Martin Tett, the LGA’s housing spokesman, said: “When councils have to house the equivalent of an extra secondary school’s worth of pupils every month, and the net cost for councils of funding for temporary accommodation has tripled in the last three years, it’s clear the current situation is unsustainable for councils, and disruptive for families.

“Councils are working hard to tackle homelessness, with some truly innovative work around the country - and we now need the Government to support this local effort by allowing councils to invest in building genuinely affordable homes, and taking steps to adapt welfare reforms to ensure housing remains affordable for low-income families.”

The LGA analyzed figures from the Department for Communities and Local Government (DCLG) for its findings.

A DCLG spokesman said the Government is investing £550 million to help tackle the issue, adding: “The number of children living in temporary accommodation is down from its peak in 2006, but any increase in the number of homeless families is always a concern.

 “We’re clear that whilst temporary accommodation is vital in making sure that no family is without a roof over their head, councils have a responsibility to find secure, good quality accommodation as quickly as possible.

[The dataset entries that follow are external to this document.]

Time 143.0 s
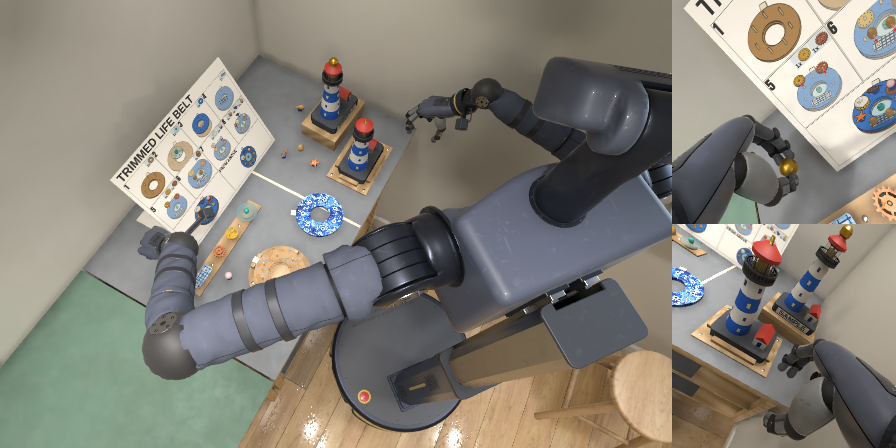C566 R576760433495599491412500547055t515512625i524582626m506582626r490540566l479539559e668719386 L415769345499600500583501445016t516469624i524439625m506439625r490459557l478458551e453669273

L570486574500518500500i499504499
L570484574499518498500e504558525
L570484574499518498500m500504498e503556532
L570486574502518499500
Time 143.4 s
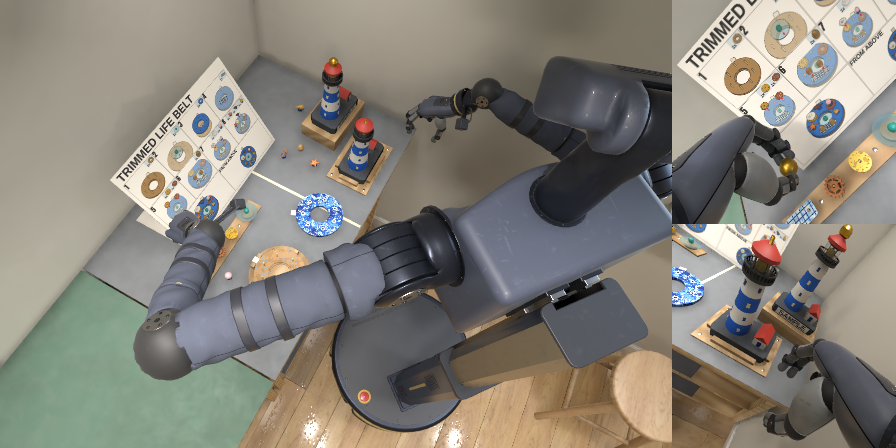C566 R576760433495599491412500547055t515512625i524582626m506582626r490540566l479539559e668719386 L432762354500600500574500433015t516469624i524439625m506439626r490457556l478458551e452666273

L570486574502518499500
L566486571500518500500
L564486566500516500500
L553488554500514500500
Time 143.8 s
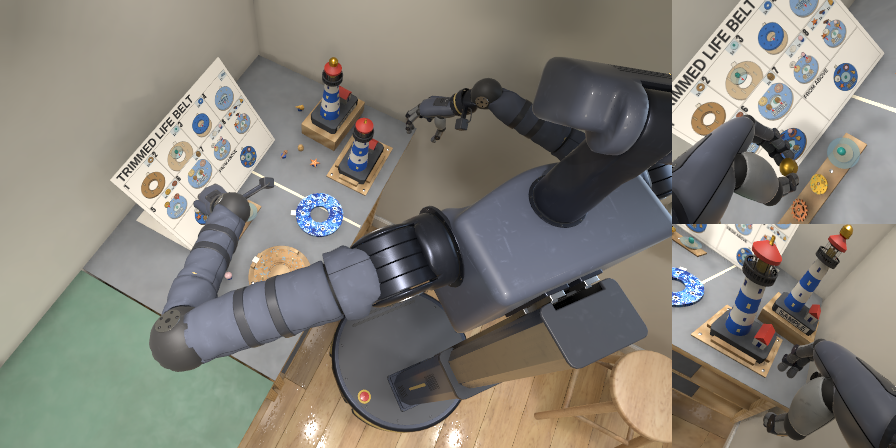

 “The new Homelessness Reduction Act will also help individuals and families get the help they need earlier, stopping them becoming homeless in the first place.”

Anne Baxendale, director of campaigns and policy at Shelter, said: “Every day we speak to families desperate to escape the dingy, cramped hostel room they’re forced to live in, for weeks if not months, as overstretched councils can’t find them anywhere else. The situation is getting worse as the lack of affordable homes and welfare cuts bite deeper.

 “The Government has the tools to break this cycle of heartache and homelessness. Firstly, they must abandon the freeze on housing benefit that’s denying thousands of families the essential top-up needed to pay for rising rents. And, in the longer term, they must build decent homes that families on lower incomes can actually afford to live in.”